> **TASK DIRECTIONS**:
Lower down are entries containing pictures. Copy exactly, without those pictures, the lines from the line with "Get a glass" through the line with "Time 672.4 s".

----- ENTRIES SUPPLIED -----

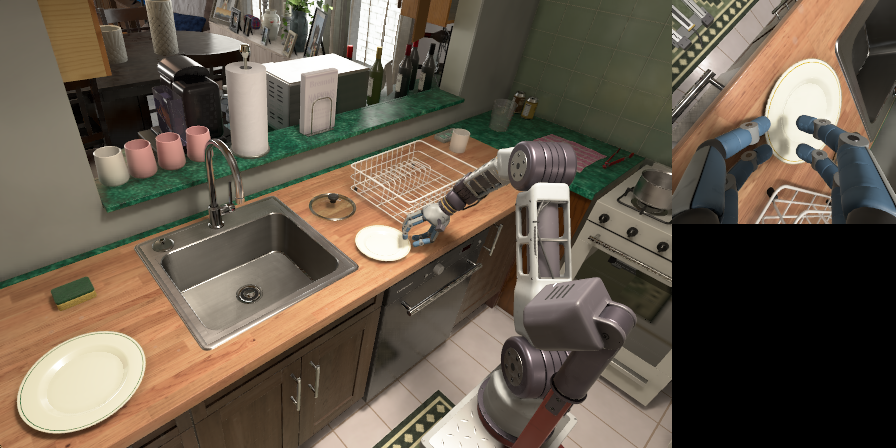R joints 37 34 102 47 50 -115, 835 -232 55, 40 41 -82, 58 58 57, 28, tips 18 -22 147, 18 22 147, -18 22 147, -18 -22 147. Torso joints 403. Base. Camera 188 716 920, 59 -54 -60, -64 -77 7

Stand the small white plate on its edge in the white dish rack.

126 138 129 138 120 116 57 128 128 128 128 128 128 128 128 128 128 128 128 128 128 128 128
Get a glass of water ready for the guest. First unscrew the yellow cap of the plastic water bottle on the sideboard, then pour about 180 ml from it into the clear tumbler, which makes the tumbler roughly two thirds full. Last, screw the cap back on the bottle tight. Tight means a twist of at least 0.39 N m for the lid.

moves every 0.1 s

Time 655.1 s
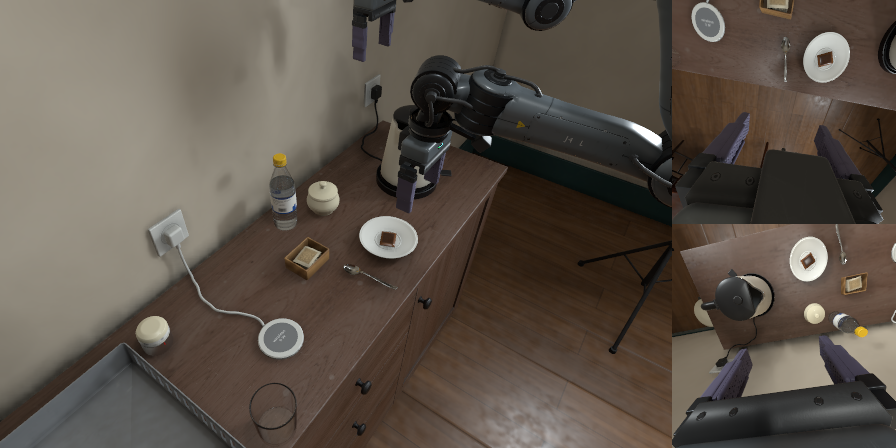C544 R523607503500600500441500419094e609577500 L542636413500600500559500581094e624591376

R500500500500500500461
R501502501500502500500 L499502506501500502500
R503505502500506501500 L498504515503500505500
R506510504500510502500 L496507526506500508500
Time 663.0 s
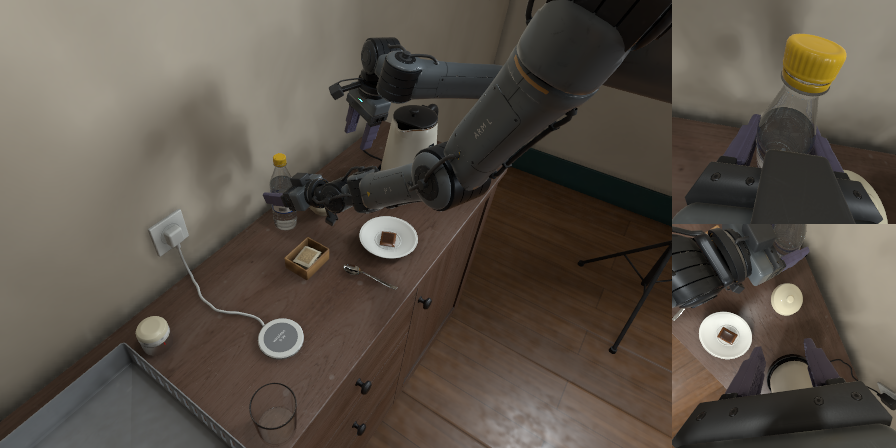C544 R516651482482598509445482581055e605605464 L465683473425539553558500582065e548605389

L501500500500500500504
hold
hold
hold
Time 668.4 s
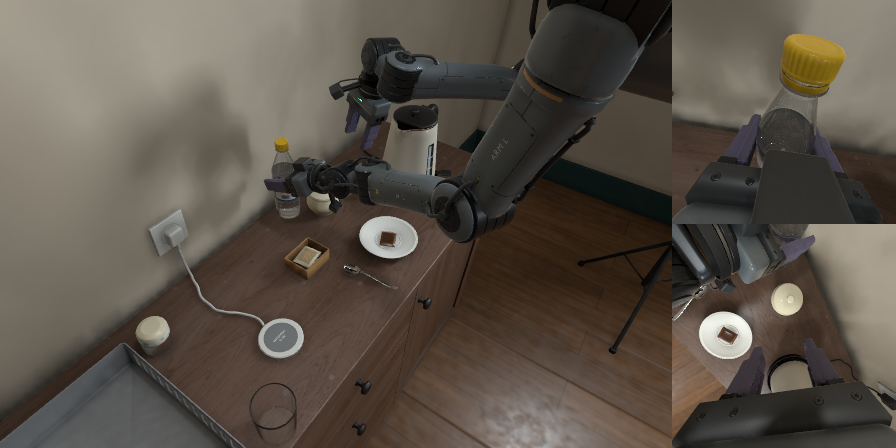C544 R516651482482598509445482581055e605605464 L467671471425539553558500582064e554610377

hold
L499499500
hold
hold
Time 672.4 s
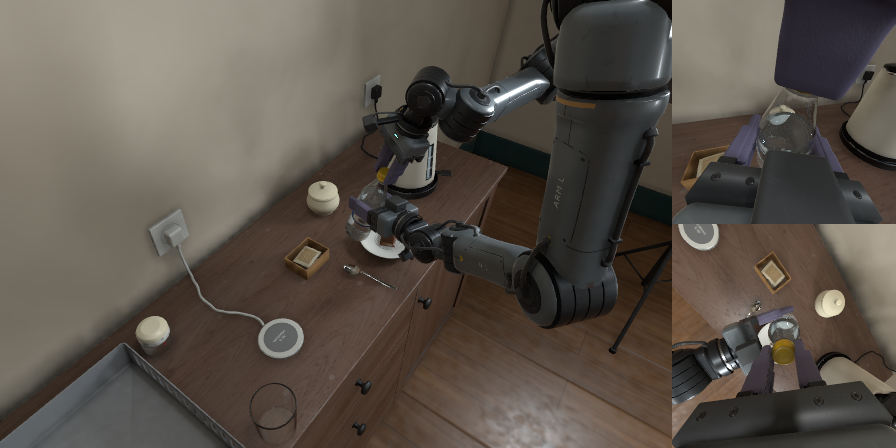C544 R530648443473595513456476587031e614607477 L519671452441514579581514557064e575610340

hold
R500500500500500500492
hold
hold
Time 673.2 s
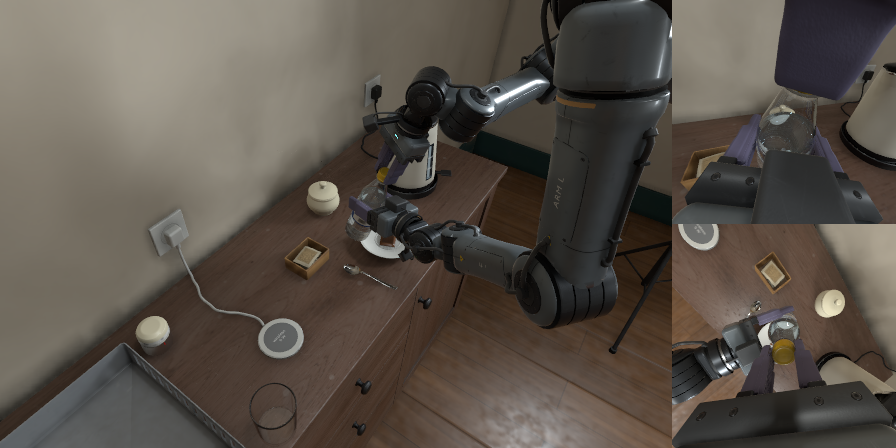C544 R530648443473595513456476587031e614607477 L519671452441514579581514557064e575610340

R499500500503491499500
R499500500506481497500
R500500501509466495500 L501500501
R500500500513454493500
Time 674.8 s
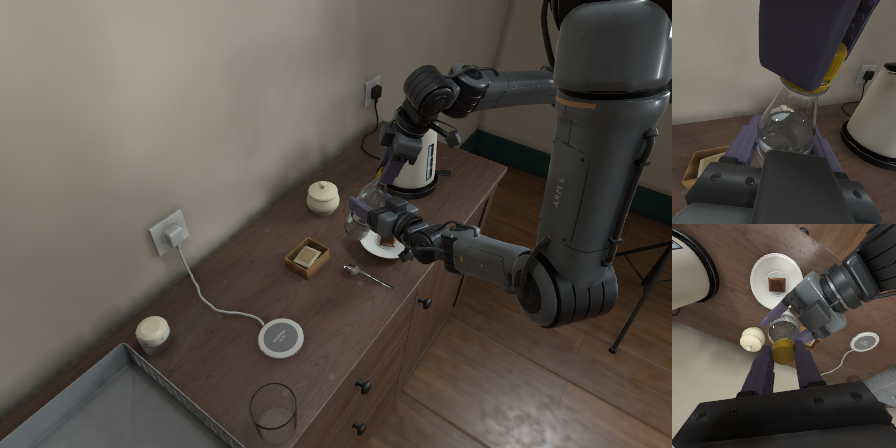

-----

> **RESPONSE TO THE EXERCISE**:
Get a glass of water ready for the guest. First unscrew the yellow cap of the plastic water bottle on the sideboard, then pour about 180 ml from it into the clear tumbler, which makes the tumbler roughly two thirds full. Last, screw the cap back on the bottle tight. Tight means a twist of at least 0.39 N m for the lid.

moves every 0.1 s

Time 655.1 s
C544 R523607503500600500441500419094e609577500 L542636413500600500559500581094e624591376

R500500500500500500461
R501502501500502500500 L499502506501500502500
R503505502500506501500 L498504515503500505500
R506510504500510502500 L496507526506500508500
Time 663.0 s
C544 R516651482482598509445482581055e605605464 L465683473425539553558500582065e548605389

L501500500500500500504
hold
hold
hold
Time 668.4 s
C544 R516651482482598509445482581055e605605464 L467671471425539553558500582064e554610377

hold
L499499500
hold
hold
Time 672.4 s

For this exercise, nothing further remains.